От своих новых друзей Константин уже знал о том, что Сурен Спандарян, под руководством которого Константин должен был работать на Кавказе, арестован. Еще в начале мая Особое присутствие Тифлисской судебной палаты заслушало дело Сурена Спандаряна и его товарищей, в их числе была и Елена Стасова, избранная на Пражской конференции кандидатом в члены ЦК. Серго Орджоникидзе (на встречу с ним также рассчитывал Константин) арестовали еще ранее и заключили в Шлиссельбургскую крепость. В ссылке был Алеша Джапаридзе. О Степане Шаумяне ни Давид, ни Лена ничего не могли сказать.
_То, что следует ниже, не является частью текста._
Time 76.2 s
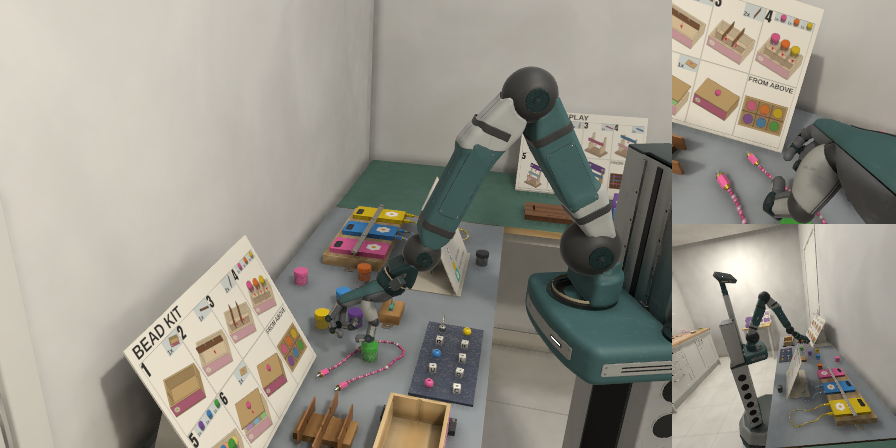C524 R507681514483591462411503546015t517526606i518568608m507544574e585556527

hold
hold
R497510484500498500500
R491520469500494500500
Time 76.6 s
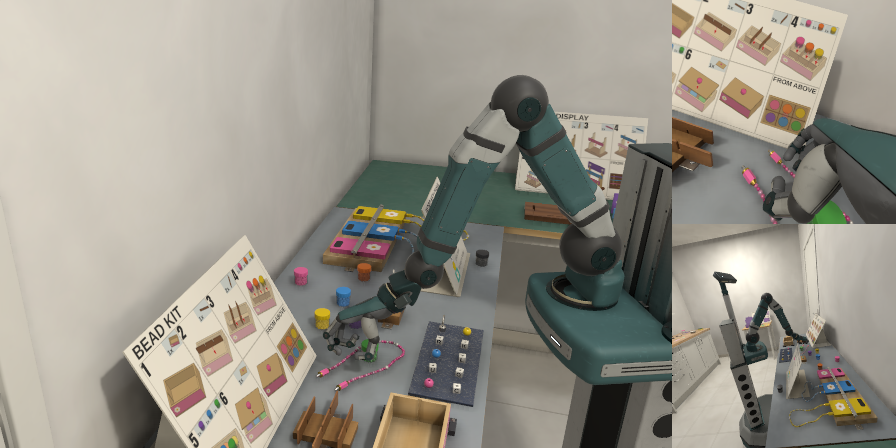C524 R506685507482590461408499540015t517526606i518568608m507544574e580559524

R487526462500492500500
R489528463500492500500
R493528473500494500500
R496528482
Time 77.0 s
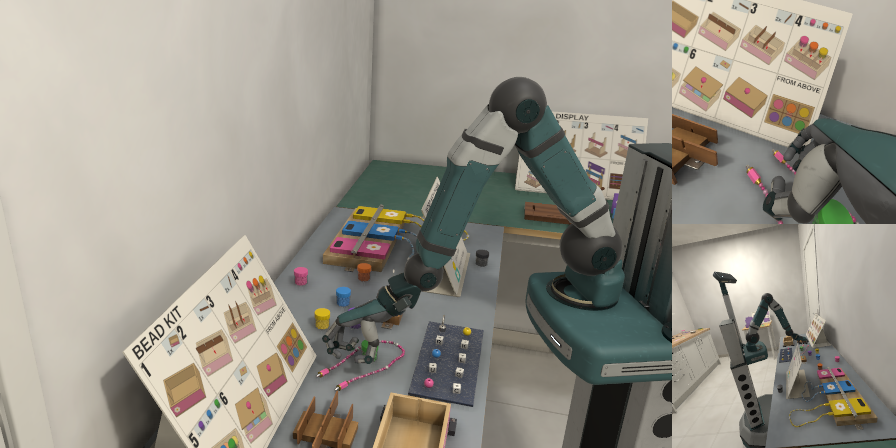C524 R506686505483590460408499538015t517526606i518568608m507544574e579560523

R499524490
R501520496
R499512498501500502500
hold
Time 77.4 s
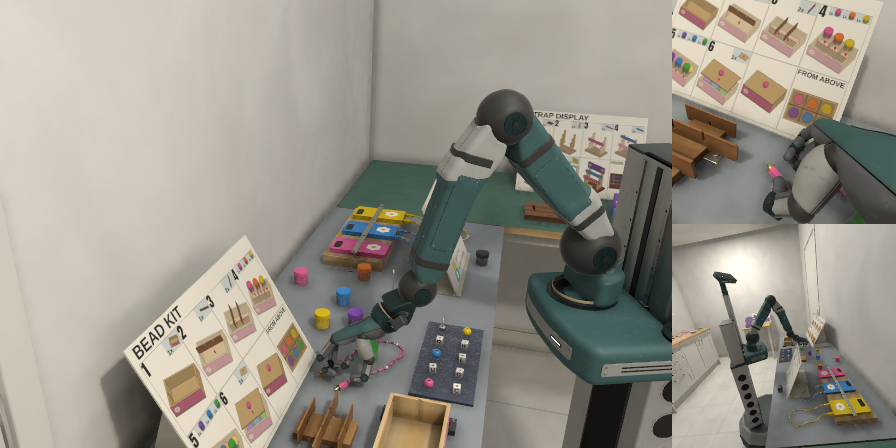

Константину, таким образом, не с кем было связаться. Послав шифрованную телеграмму в Петербург, он ожидал ответа в Тифлисе.
Лучшая улица города — Головинский проспект — не уступала Невскому ни в прямоте, ни в стройности и величественной пышности перспективы. Но безмолвные крепости и крикливо-шумные базары напоминали о средневековье и о битвах прошлого. Высящаяся над вокзалом внушительная гора, на которой расположены были скромные домишки Нахаловки, вызывала в памяти пятый год и будто снова предвещала близкие революционные битвы. Контрасты, свойственные большому городу, здесь усиливались контрастами, привносимыми природой, и в те же часы, когда низменная часть города изнывала от тропической жары, ветер снеговых вершин овевал старинные крепости, Давидову гору, Нахаловку.
Новые друзья Константина всячески заботились о нем. Давид сводил его в серные бани и на Майдан, а Илико и Текле торжественно пригласили в грузинский театр, с ними пошла также Лена Саакян. Выбор спектакля определила Текле — «Христине», инсценировка рассказа писателя Эгнате Ниношвили. Текле стала громко вздыхать, едва поднялся занавес. Третий раз смотрела она эту пьесу и знала, что юной Христине ничего хорошего не предстоит; соблазненная полицейским сыщиком, она будет затравлена в родной деревне, тайком убежит в Тифлис и будет там втоптана в грязь. Не успевшей расцвести, суждено ей погибнуть от чахотки в тифлисской больнице…
Играли так хорошо, что Константин почти не нуждался в переводе, — социальная тенденция была выражена резко и остро. Пестрота одежды, легкость движений, мелодичность самих голосов придавали трагическому конфликту пьесы черты поэтичности и делали этот конфликт особенно убедительным. Стонам на сцене отвечали рыдания в зале, в антрактах публика собиралась в кучки, шло горячее обсуждение, споры. Участковый надзиратель в белом кителе стоял у входных дверей. Черноусый, чернобровый, очевидно грузин, он беспокойно вертел головой, — разговоры ему не нравились.